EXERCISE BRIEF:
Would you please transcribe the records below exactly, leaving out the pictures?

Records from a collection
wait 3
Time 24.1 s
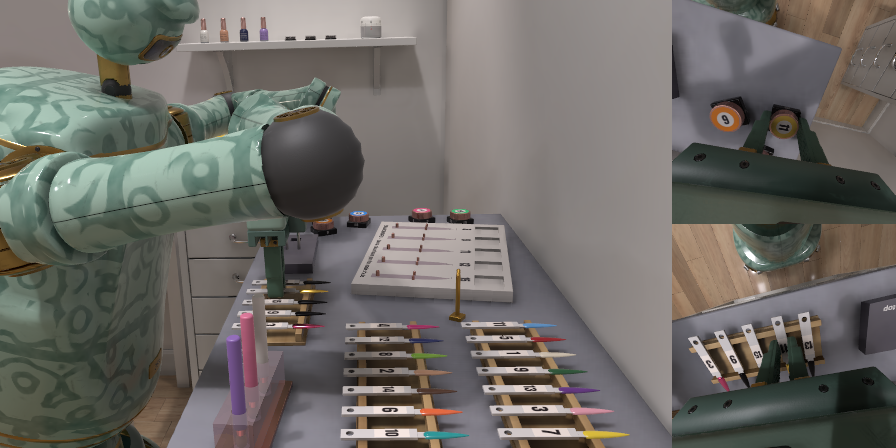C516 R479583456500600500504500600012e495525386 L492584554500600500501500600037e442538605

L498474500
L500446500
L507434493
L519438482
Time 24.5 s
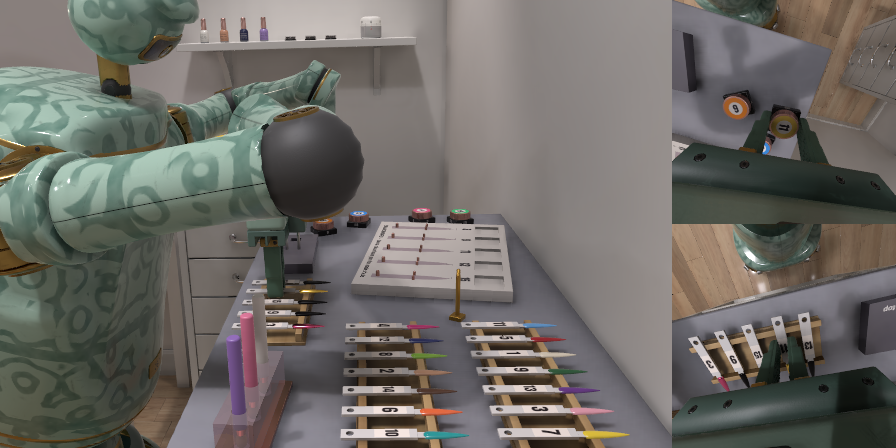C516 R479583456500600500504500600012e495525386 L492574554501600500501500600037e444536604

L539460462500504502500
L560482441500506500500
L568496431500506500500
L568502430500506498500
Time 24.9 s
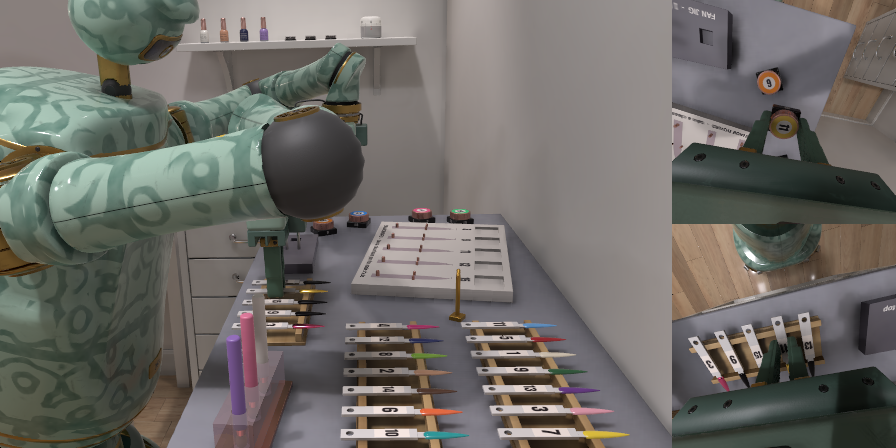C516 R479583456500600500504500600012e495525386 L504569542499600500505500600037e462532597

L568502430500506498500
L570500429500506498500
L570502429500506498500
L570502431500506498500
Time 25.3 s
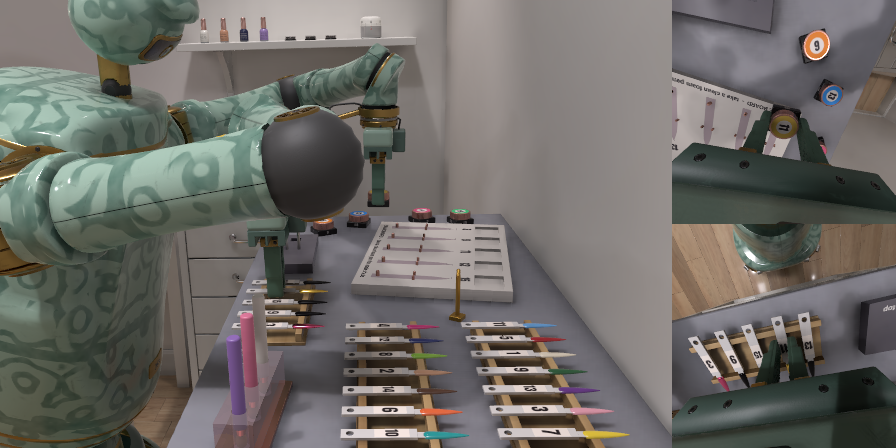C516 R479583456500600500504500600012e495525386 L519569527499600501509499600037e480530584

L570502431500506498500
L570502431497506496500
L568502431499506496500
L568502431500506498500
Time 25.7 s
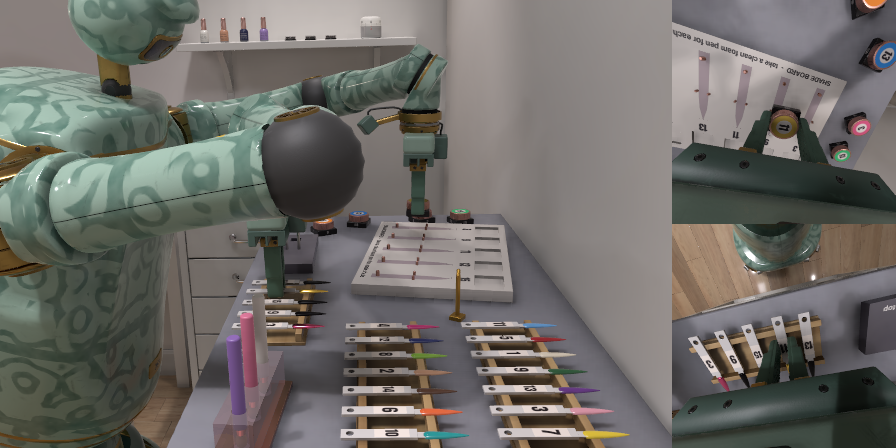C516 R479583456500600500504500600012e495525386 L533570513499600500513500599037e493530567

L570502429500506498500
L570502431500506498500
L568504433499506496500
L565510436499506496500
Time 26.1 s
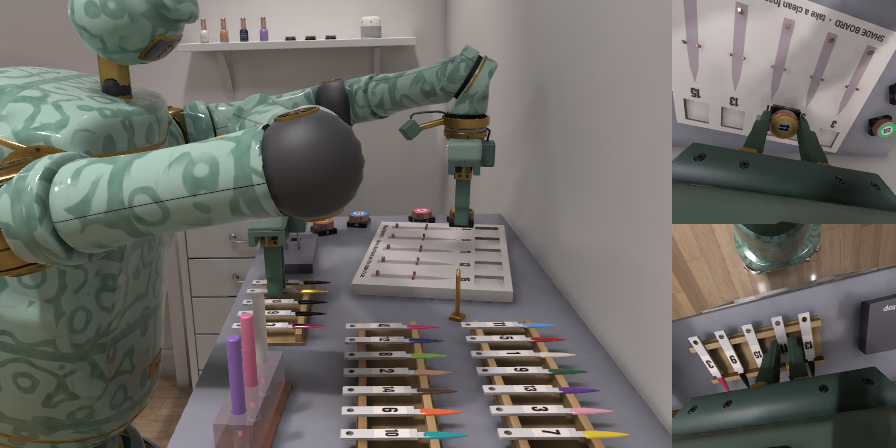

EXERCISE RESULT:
wait 3
Time 24.1 s
C516 R479583456500600500504500600012e495525386 L492584554500600500501500600037e442538605

L498474500
L500446500
L507434493
L519438482
Time 24.5 s
C516 R479583456500600500504500600012e495525386 L492574554501600500501500600037e444536604

L539460462500504502500
L560482441500506500500
L568496431500506500500
L568502430500506498500
Time 24.9 s
C516 R479583456500600500504500600012e495525386 L504569542499600500505500600037e462532597

L568502430500506498500
L570500429500506498500
L570502429500506498500
L570502431500506498500
Time 25.3 s
C516 R479583456500600500504500600012e495525386 L519569527499600501509499600037e480530584

L570502431500506498500
L570502431497506496500
L568502431499506496500
L568502431500506498500
Time 25.7 s
C516 R479583456500600500504500600012e495525386 L533570513499600500513500599037e493530567

L570502429500506498500
L570502431500506498500
L568504433499506496500
L565510436499506496500
Time 26.1 s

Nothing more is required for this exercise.